The <irida.version.compiletime> contains the exact IRIDA version this plugin will need to be compiled against (compile-time version).

3.4. Build

Once you’ve made all the updates, you can try building and testing your plugin. To build your plugin, you can run:

mvn clean package

You should find your packaged plugin JAR file in target/ (e.g., target/example-plugin-0.1.0-SNAPSHOT.jar).

4. Test in IRIDA

Once you’ve built your Galaxy workflow and made all the above modifications, you can attempt to load up the pipeline in IRIDA. To do this, please first copy the target/*.jar file to /etc/irida/plugins on a machine with IRIDA installed and restart IRIDA. Your plugin should show up in the Analyses > Pipelines page in IRIDA.
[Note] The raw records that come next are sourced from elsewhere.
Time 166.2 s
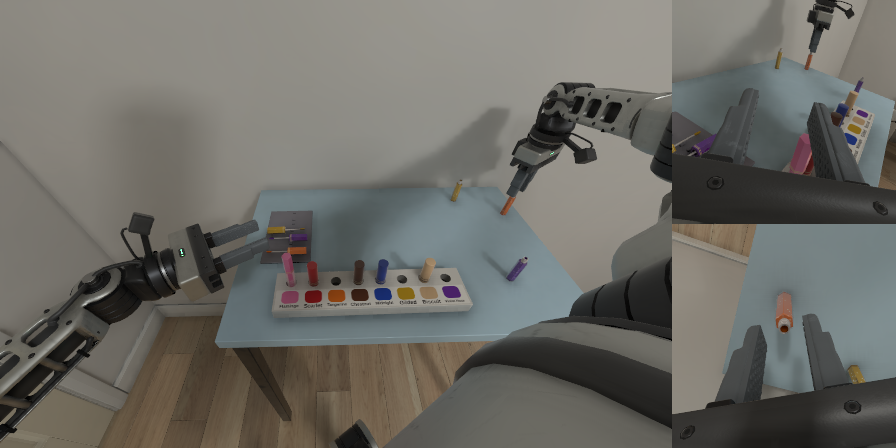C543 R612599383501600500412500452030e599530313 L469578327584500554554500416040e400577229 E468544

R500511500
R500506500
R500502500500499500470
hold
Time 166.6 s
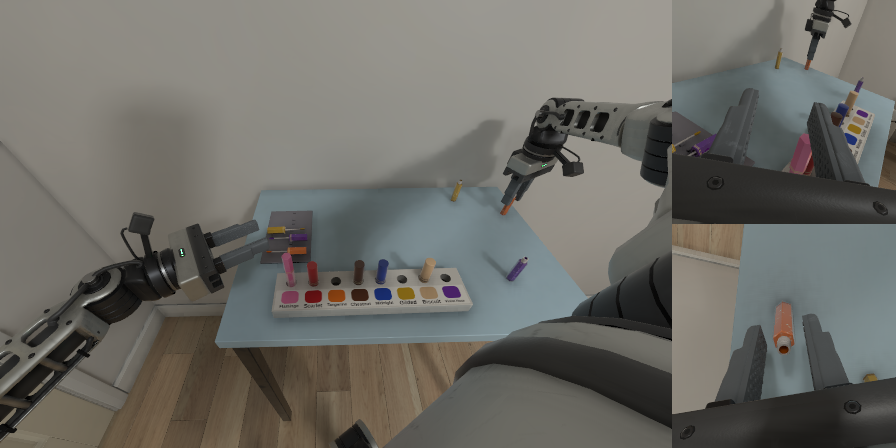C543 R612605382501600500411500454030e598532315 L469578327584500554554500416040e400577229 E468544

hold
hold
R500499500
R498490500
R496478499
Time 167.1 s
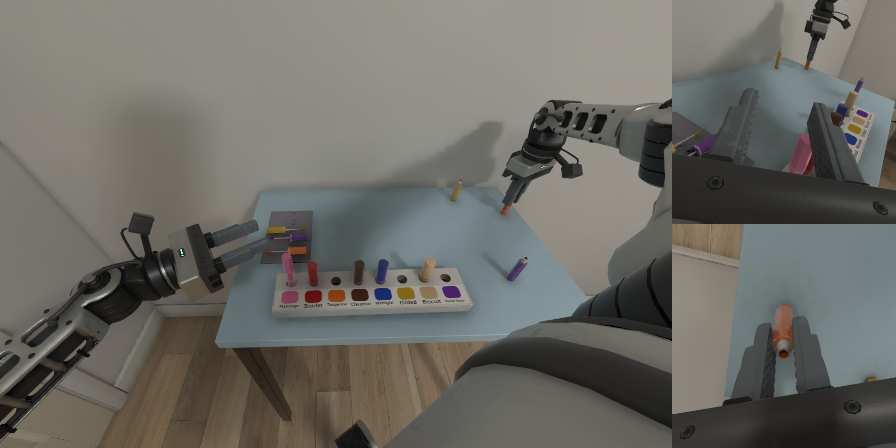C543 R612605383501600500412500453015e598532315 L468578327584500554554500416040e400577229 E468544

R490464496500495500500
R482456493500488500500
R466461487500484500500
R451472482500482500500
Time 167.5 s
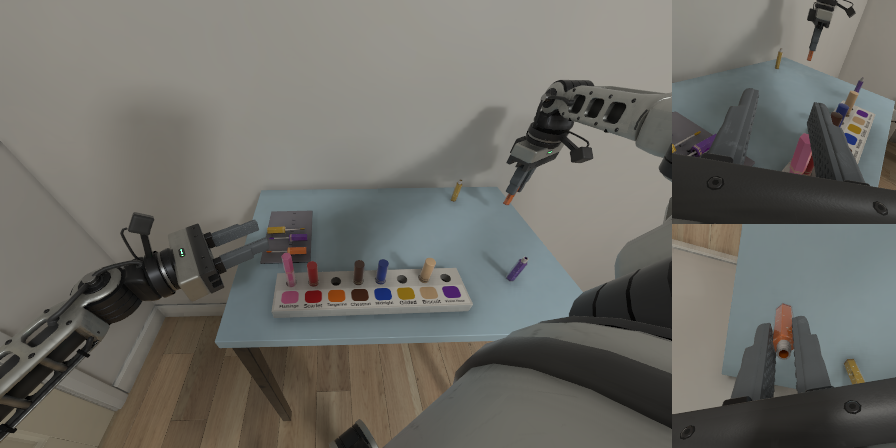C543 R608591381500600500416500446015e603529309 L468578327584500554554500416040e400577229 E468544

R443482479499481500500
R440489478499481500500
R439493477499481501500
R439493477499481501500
You should also be able to see messages like below in the IRIDA log file when starting up:

INFO org.pf4j.AbstractPluginManager:801 - Plugin 'example-plugin@0.1.0' resolved
INFO org.pf4j.AbstractPluginManager:320 - Start plugin 'example-plugin@0.1.0'
DEBUG ca.corefacility.bioinformatics.irida.config.services.IridaPluginConfig:45 - Loaded 1 valid pipeline plugins.